GameDev Protips: How To Actually Finish Your Indie Game Projects

Finishing anything is hard. Finishing the development of video games? Twice as hard. After all, us game developers just have so many ideas and potential gameplay mechanics that could be implemented. If you’ve had a few games under your belt, you’ve probably had several projects that did not work out for whatever reason. Okay, not so bad, that’s normal. However, you should take note of your ratio of finishing projects versus not finishing. Don’t be that developer with fifty unfinished prototypes sitting on your hard drive with no released games to show for it. If your ratio for not finishing tasks is skewed, you’ll need to re-evaluate either your work ethic, your motivation levels during your projects, or the scope of the ideas that you choose to work on.

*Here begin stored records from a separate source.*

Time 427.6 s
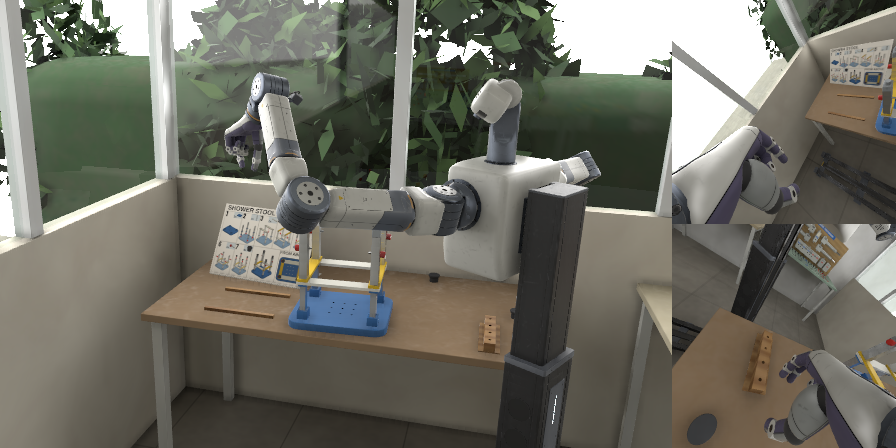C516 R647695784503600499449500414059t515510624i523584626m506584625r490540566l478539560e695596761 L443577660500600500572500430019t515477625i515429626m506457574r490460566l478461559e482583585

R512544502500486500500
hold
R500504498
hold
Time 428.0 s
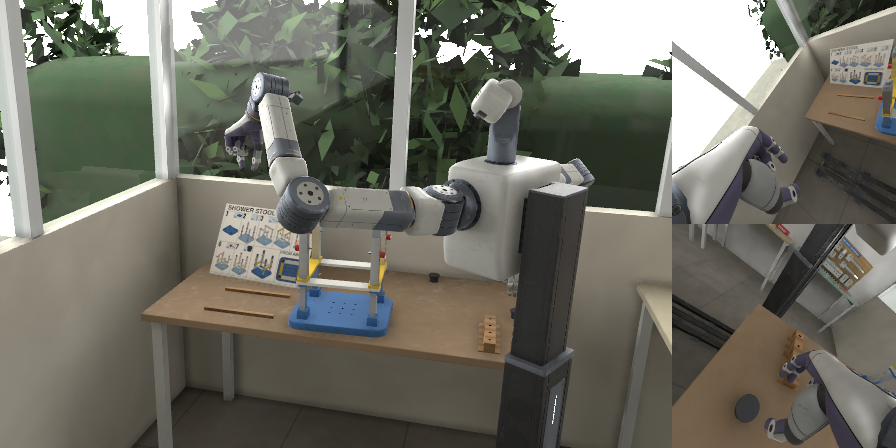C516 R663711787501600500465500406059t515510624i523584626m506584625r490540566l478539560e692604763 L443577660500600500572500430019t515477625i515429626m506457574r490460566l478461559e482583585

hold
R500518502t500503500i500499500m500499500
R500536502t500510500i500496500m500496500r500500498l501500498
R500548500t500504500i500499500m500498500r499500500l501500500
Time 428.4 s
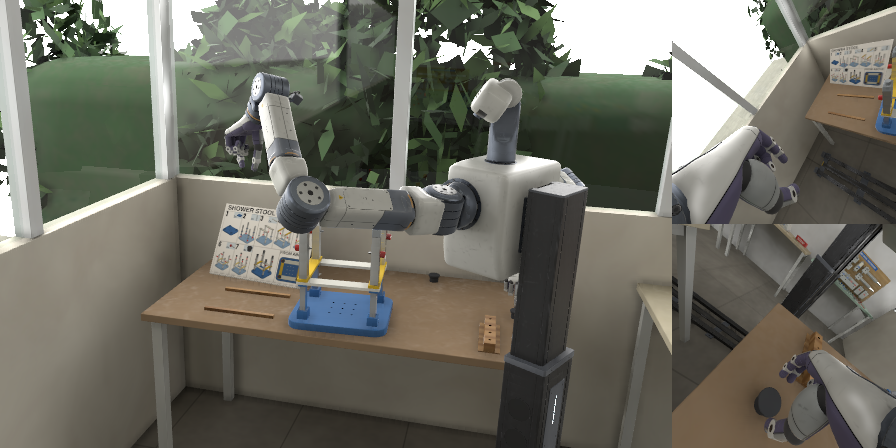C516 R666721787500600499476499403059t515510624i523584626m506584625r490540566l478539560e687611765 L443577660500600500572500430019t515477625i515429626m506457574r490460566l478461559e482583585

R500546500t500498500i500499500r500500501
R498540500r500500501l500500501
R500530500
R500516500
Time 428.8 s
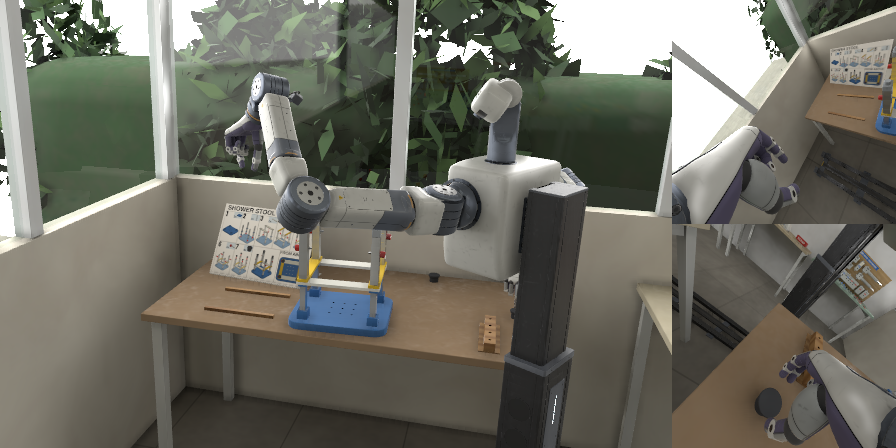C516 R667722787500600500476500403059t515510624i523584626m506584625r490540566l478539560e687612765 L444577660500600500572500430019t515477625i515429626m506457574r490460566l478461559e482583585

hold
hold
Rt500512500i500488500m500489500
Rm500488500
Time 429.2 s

What about that last game that was just posted onto GameJolt? Was it good or complete garbage? You’ve probably seen too many trash games to count, but you have to give those guys credit — at least they saw a project from beginning to end. This type of tenacity is what you need as a game designer, the ability to see your projects through to completion. Being a designer that actually finishes projects means that you approach projects with the right mindset. It is far too easy to get lost in the potential of an idea and waste time and money on it. You might start making a small game, then get lost while daydreaming about awesome new mechanics that you think must be implemented. What you need to start doing is to be more practical. Choose games that are a combination of things you’ve have done before and things that you want to do. Don’t screw yourself over by trying to climb a mountain too high.

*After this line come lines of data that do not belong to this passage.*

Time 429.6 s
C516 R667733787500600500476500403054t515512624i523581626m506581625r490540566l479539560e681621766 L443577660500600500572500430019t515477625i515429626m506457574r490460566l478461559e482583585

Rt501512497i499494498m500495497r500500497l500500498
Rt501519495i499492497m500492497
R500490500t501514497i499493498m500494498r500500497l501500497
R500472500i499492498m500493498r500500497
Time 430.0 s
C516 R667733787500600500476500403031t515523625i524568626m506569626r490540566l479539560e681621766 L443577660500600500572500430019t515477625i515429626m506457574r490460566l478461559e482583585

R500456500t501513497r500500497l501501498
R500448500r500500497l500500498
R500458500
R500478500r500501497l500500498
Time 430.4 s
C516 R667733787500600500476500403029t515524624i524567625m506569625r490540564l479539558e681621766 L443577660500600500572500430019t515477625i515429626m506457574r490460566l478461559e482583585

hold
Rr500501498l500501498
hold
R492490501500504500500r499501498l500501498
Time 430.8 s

Actionable Takeaways: Start on a project. Then, finish it. Repeat. Participate in game jams. Set hard deadlines for yourself that cannot be pushed back any further. Tell a friend if you don’t release your game on a set date that you’ll pay them some cash. Hold yourself accountable. After a few projects you should know what you can handle and in what time-frame. If not, take on more mini-projects that you can complete regularly and ask yourself how long it took you to complete the project. Is it possible that you could complete this project sooner by changing some things around? Everyone has different priorities, but the most important priority of a game developer is to put your ideas out into the world. Release your game. Nothing else is as important as the learning experience from your release.